Mujeres, Puertas y Hombres
Leonardo Garnier

Leonardo Garnier
La Nación, 4/3/00
En unos trescientos o cuatrocientos años, cuando alguien se pregunte por el rasgo distintivo del siglo XX ¿qué respuesta encontrará? Hemos tenido guerras, las más grandes de la historia, pero guerras que al fin y al cabo no nos distinguen mayor cosa de otros siglos. Hemos tenido revoluciones de toda clase, apasionadas y traicionadas, fracasadas y hasta olvidadas, que serán sin duda parte del aprendizaje humano, pero que no llegan a marcar el siglo XX como el siglo de la revolución. Y hemos tenido inventos, todo tipo de inventos, sublimes y ridículos, virtuosos y virtuales chunches que han hecho más fácil nuestra vida pero ¿distinta? No, no creo que se recuerde al siglo XX como el siglo de los inventos: los hubo antes y, sin duda, los habrá – y más – en los siglos por venir.
¿Hubo algún cambio que fuera realmente fruto meritorio y exclusivo del siglo XX? Meritorio como para haber cambiado para siempre la forma en que vivimos, pensamos y sentimos; exclusivo como para no haber ocurrido en siglos pasados ni llegar a ser opacado por los siglos futuros.
En unos trescientos o cuatrocientos años la respuesta parecerá tan obvia que ni ameritará mayor discusión. El siglo XX será recordado como el siglo que abrió a la mujer la puerta de la vida social. Ningún otro cambio ha sido más profundo, ningún otro tendrá tanto impacto.
El siglo XXI verá con toda naturalidad que hombres y mujeres trabajen codo a codo y cara a cara en todos los oficios y en todos los espacios. Nadie se sorprenderá de lo que no tendrá por qué ser sorprendente. Mujeres en los más altos puestos de mando: mujeres directoras, presidentas, gerentes, jefas y ministras. Mujeres destacadas en todas las profesiones: mujeres economistas, ingenieras, médicas y abogadas. Mujeres científicas, artistas, filósofas y escritoras. Mujeres donde antes sólo cabían hombres: mujeres futbolistas y boxeadoras, mujeres mecánicas y fontaneras, mujeres sacerdotes – mujer Papa – y, en fin, mujeres criminales.
Casi nada de esto nos extraña hoy en esta larga vigilia en que se funden dos siglos. Ya nos hemos ido acostumbrando a las mujeres y sus cada vez más frecuentes excepciones. Pero es que hasta hace muy poco eran verdaderas excepciones.
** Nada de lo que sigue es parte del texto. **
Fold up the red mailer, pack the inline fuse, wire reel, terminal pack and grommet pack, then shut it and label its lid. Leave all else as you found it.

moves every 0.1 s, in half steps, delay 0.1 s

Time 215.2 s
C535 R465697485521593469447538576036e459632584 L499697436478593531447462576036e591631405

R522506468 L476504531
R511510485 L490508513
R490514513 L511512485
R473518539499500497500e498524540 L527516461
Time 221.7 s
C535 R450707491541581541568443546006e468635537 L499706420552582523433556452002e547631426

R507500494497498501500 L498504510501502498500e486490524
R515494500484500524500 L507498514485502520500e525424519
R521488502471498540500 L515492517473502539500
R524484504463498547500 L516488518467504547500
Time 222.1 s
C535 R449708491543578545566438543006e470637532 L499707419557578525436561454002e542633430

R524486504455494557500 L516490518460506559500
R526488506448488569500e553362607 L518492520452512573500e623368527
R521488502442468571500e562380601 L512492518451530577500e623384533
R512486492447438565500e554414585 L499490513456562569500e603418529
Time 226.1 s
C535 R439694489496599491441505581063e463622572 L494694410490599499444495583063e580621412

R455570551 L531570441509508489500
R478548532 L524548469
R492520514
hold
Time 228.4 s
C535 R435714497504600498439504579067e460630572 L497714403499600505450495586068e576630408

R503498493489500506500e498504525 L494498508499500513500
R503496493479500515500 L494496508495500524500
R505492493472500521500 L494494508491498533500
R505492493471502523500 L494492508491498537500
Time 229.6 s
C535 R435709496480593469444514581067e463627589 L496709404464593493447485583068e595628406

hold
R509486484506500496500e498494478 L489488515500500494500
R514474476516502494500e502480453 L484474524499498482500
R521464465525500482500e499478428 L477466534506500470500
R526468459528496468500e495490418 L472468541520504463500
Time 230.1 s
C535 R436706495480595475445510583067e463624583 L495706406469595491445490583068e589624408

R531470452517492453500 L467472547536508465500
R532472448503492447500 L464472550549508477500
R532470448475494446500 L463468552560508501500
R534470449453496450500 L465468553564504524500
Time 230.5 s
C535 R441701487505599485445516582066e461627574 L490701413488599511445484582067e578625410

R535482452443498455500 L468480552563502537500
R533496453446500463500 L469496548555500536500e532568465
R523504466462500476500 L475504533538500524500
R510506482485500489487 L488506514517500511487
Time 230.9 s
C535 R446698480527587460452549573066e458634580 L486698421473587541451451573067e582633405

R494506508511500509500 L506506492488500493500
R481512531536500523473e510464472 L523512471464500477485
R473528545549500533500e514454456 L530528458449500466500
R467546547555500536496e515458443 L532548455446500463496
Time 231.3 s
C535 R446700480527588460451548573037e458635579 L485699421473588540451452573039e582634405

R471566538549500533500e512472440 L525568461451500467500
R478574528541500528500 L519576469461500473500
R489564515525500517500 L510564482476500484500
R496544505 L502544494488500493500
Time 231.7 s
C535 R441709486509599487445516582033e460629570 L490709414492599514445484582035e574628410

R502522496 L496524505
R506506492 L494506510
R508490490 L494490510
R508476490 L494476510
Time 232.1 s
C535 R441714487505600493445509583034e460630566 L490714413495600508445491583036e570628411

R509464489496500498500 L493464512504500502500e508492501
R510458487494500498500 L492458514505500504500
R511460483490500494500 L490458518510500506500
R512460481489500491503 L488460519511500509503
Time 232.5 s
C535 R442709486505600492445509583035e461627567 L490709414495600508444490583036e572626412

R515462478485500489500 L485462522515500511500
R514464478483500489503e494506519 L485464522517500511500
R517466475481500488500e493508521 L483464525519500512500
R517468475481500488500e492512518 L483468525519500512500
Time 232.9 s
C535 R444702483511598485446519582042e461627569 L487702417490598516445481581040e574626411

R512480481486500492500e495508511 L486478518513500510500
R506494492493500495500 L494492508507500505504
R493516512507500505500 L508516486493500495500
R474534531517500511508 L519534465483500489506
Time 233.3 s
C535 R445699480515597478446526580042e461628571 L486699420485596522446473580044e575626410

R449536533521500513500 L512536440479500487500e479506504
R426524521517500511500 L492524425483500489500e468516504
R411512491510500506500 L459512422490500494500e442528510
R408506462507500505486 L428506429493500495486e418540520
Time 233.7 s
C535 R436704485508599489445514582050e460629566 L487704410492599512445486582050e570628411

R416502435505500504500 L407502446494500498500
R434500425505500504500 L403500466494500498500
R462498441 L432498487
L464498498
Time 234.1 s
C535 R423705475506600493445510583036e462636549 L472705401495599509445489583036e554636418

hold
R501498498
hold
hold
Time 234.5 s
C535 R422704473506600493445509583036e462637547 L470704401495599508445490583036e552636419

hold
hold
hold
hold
Y las excepciones, como todo lo distinto, nos amenazan cuando empiezan a dejar de serlo. Por eso el cambio no ha sido fácil: el paso de la mujer encontró – y ha ido derribando – todas las resistencias. Abrieron poco a poco las escuelas. Abrieron los colegios y las universidades. Abrieron las fábricas, abrieron las oficinas. Abrieron las urnas de votación. Abrieron los gobiernos y los parlamentos, las cortes y los tribunales. Abrieron los periódicos. Todo eso estaba cerrado hace cien años... y está abierto a la entrada del siglo XXI.
¿Y los hombres? Porque no podríamos pensar que puede darse un cambio de tal magnitud en la vida de las mujeres sin que eso tenga consecuencias igualmente dramáticas en la vida de los hombres. Pues, con los hombres... la cosa va a medias.
Por un lado, nos hemos ido acostumbrando – algunos hasta han contribuido – a la participación de la mujer en lo que por siglos habían sido dominios masculinos. Poco a poco, y no sin traumas, hemos aprendido a disfrutar esa presencia femenina que vuelve más compleja y más rica la vida social, la vida del trabajo, de la política, del juego y el ocio.
Pero por otro lado, los hombres no hemos sabido, no hemos querido, no hemos podido dar el que era nuestro paso en este proceso: no hemos abierto nuestra puerta, la que nos ha estado cerrada – también – por siglos. La puerta pequeña, profunda, íntima. La puerta hacia adentro. La puerta de la casa, de la familia. La puerta de los quehaceres domésticos. La puerta de las preocupaciones por los más prójimos. La puerta del afecto, del derecho a sentir y a expresar los sentimientos.
Si todos hemos ganado con el papel nuevo que los hombres y mujeres del siglo XX construyeron para la mujer – para las mujeres – de los siglos venideros, todos perdemos por nuestra incapacidad de hacer lo mismo por el hombre – por los hombres – de los siglos venideros. ¿No es hora de empezar a abrir esas pequeñas grandes puertas y encontrar al hombre, como a la mujer, en todos lados?